In one example of crowdsourced data being combined with more traditional sources, IBM has just embarked on a collaboration with the Open Government Initiative of Sierra Leone, telecom provider Airtel, and other groups to help officials “collect, analyze, and disseminate information” about the Ebola outbreak via “a citizen engagement and analytics system.” Starting from public reports sent via SMS and voice calls, this platform uses the anonymized geographical data to create “heat maps” to help identify areas where Ebola is starting to appear. An unrelated tool, HealthMap.org, used aggregated crowd and social data to surface early indications of Ebola in Guinea almost 10 days before the WHO officially announced the outbreak. HealthMap may have succeeded as an early warning in the Guinea example, but aggregating news and social chatter generates “a lot of noise,” as this World Bank commentary notes.
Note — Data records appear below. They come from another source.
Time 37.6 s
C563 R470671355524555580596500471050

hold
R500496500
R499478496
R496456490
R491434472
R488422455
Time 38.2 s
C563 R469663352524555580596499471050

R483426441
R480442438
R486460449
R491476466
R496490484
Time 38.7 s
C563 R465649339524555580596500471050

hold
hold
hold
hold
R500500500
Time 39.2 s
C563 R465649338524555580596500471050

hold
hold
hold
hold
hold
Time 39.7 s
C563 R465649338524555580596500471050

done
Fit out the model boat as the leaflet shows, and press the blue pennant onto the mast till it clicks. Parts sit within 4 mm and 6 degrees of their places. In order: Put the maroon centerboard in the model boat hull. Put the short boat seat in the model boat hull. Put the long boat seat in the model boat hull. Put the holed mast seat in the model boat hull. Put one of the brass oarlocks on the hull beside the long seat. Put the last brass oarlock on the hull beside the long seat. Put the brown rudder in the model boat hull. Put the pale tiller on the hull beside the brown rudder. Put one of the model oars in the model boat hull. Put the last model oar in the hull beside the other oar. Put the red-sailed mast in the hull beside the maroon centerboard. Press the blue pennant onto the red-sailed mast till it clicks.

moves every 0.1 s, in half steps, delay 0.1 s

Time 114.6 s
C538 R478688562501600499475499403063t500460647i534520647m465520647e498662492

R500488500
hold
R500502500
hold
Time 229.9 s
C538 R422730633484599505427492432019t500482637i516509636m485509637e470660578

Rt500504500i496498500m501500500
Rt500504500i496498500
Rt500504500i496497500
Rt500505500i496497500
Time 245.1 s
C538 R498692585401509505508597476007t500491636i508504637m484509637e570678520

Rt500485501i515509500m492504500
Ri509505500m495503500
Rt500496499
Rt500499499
It takes high-touch analysis by software and analysts to yield “more valuable signals” from the social stream. It will take a great deal of work and learning to develop the tools, practices, and rules for combining crowdsourced data with official data sources to inform how we govern. At GovLab, we are undertaking new work in 2015 to improve our understanding of what kinds of information crowdsourcing can yield about companies, their asset flows, and economic impacts. We will focus on information about extractive sector companies, given their deep economic and environmental impact and the international transparency standards that could help provide a base of data.
Finally, the best start on this path is to foster new models of trust between governments and citizens. Citizens have traditionally been petitioners, not partners, in policymaking. They have “extensive experience in monitoring implementation of public programs, but little exposure to sustained engagement when it comes to planning and budgeting with local governments,” as The Enhancing Transparency Impact (ETI) Project in the Philippines reflected on the OGP website in March. Governments at all levels will need to collaborate with citizen groups to define new models of sustained engagement if citizens are to be enlisted to help enhance what we know.